There’s no need for designers to start crunching numbers and learning statistical analysis. They still would be focused on creative work but in co-operation with researchers and data scientists who would provide beneficial feedback backed by data.

All data can be presented in a simple way and even visualized to make it more clear. So, mathematical literacy is really not necessary for designers.  

Also, data-driven design techniques can save time and resources. Proper user research and some testing can decrease the number of iterations needed to get the final design, or you may even get it right from the first time. 

It’s the designer’s dream – less dealing with revisions and more time available for creative work.

Happy woman designer at work.

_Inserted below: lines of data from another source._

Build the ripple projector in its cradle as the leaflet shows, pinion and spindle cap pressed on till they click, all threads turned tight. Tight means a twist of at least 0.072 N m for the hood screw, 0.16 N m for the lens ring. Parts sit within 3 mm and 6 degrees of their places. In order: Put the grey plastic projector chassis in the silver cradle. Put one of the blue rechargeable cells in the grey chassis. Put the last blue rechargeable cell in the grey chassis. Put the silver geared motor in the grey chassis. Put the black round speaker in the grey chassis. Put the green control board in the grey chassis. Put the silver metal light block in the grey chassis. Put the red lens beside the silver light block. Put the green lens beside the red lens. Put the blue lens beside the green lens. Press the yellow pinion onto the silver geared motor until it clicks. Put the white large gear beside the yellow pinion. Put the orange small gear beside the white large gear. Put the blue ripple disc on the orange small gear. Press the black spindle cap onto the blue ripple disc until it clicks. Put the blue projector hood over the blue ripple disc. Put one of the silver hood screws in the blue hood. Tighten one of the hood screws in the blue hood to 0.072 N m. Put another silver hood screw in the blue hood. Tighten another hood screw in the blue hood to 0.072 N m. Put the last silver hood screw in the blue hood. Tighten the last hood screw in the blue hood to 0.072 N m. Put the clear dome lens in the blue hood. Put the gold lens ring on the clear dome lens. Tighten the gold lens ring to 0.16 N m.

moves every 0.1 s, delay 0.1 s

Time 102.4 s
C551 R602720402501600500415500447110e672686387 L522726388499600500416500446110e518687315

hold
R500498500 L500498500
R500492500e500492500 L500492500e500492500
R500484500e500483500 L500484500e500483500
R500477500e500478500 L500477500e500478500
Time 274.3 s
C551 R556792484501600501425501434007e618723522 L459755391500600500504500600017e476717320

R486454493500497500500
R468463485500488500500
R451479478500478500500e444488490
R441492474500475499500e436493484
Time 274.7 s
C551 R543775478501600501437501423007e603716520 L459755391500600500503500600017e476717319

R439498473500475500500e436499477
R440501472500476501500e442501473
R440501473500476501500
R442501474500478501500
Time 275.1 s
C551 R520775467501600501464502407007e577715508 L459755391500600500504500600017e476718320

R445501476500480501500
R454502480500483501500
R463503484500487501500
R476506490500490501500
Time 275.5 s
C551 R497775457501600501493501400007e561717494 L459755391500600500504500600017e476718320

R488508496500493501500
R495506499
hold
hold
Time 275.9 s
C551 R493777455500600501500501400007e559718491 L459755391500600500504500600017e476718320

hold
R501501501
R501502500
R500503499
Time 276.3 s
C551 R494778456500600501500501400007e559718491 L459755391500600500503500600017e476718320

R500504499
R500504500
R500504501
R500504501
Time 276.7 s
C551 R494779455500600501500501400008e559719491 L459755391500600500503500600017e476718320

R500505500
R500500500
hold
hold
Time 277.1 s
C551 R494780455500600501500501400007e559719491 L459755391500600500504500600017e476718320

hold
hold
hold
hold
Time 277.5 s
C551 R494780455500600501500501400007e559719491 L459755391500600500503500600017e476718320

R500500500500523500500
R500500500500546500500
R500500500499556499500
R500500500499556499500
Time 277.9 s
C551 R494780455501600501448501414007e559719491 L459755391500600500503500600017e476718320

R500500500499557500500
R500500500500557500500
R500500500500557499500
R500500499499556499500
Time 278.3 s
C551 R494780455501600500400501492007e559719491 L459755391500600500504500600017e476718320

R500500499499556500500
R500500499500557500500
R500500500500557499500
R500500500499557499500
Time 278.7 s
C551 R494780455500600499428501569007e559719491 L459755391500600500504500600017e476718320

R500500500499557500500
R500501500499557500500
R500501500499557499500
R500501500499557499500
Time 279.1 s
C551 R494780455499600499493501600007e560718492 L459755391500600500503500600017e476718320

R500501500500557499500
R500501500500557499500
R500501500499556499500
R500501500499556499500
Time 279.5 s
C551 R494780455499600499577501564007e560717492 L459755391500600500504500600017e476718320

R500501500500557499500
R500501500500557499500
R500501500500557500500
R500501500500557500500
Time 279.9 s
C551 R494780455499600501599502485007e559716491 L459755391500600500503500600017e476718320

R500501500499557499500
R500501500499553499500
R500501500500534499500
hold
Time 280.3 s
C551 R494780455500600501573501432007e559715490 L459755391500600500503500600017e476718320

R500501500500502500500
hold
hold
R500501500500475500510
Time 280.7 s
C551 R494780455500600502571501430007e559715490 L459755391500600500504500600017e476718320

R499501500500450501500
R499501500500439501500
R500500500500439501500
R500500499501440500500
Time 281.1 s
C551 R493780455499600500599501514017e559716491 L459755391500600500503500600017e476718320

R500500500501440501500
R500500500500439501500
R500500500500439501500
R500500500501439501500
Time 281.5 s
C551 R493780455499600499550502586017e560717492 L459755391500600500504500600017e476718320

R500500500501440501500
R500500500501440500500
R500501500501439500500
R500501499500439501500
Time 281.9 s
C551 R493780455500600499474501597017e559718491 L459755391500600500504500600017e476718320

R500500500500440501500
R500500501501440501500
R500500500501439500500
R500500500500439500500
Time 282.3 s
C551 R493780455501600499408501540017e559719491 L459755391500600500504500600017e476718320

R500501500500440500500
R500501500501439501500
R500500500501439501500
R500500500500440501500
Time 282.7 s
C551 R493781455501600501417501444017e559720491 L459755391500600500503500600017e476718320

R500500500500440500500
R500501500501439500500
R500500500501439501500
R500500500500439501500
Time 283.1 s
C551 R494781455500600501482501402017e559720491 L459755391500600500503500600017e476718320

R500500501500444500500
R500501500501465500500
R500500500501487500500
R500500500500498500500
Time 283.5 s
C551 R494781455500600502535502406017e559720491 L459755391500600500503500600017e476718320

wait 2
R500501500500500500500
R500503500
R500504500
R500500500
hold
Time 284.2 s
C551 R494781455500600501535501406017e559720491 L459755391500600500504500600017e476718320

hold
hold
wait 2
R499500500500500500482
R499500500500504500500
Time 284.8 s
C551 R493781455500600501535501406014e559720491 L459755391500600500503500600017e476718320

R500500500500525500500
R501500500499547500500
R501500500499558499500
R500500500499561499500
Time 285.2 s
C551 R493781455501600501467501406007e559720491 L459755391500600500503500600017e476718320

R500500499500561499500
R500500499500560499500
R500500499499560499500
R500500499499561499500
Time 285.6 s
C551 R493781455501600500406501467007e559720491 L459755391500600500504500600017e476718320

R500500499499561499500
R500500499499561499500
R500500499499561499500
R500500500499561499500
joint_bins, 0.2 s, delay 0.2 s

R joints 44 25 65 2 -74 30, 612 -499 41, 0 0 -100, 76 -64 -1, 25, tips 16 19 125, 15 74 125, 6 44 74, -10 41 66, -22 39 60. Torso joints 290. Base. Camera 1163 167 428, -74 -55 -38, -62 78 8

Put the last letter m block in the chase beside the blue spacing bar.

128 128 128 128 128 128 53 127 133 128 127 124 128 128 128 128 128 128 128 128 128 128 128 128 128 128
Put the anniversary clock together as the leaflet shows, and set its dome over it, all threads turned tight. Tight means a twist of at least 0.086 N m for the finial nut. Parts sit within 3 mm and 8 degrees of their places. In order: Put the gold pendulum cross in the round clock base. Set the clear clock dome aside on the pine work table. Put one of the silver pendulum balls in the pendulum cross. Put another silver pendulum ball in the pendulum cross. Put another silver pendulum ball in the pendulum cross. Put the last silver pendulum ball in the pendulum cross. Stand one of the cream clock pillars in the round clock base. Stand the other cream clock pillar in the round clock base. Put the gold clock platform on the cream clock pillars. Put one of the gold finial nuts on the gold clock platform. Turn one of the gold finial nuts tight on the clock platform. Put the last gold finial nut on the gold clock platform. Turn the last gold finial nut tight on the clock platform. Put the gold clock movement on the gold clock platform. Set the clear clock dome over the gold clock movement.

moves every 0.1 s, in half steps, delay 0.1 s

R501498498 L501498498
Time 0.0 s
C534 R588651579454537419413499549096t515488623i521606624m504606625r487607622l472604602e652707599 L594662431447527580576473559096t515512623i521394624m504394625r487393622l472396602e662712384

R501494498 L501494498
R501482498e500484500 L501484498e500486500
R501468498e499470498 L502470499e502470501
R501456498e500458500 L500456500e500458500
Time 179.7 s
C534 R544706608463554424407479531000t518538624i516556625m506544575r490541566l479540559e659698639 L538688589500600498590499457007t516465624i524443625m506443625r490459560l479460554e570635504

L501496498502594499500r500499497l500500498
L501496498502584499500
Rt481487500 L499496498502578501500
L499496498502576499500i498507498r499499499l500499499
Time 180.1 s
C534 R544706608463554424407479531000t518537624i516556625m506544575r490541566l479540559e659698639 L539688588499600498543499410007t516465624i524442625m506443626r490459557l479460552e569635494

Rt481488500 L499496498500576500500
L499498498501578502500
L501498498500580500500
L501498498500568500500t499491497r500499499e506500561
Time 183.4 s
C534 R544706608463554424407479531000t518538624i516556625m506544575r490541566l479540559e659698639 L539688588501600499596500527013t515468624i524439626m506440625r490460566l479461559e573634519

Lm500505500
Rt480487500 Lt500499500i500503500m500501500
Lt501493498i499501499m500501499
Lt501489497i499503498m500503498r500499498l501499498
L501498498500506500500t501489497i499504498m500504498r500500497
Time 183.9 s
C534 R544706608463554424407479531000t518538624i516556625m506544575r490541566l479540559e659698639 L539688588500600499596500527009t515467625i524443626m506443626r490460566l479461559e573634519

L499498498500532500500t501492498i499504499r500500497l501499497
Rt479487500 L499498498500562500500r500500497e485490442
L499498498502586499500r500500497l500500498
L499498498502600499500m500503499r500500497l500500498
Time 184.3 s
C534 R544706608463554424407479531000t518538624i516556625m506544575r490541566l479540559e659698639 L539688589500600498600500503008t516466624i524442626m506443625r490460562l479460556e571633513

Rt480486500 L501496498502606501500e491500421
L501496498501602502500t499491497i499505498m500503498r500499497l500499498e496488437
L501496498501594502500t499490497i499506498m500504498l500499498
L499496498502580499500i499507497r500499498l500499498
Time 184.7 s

Data-driven design is the designer's dream.

Data is not everything

But there’s a dark side to this data-driven design process.

Don’t fall into the trap of trying to blindly optimize the numbers while forgetting the broader picture. This may lead to worse user experience and damage to brand image in the long term.

You need to maintain a healthy balance between your intuition and empirical evidence. It’s a subtle art of knowing when to rely on which. Basically, when the data doesn’t give a very clear answer or you need to stitch many different pieces in one harmonious ensemble you can trust your expertise and gut feeling.

Be informed by numbers but not a slave to them. 

After all, data can inform, but the designer needs to add that secret ingredient and bring the design to life. This human factor is what drives real innovation, while numbers can only inspire or give some useful insights.

Woman designer standing next to a work table in a studio. Human factor drives innovation.

Conclusion

In this age, understanding the data-driven design process can give an edge to the designer as a professional in his career. User research, analytics, A/B testing and other techniques enable a designer to create better designs with more ease and some evidence to back it up.

Also, this approach can create significant value to the business by creating a better customer experience, increasing conversions and maximizing ROI in the long term. Learning to implement these techniques might take some time, but it’s worth the effort.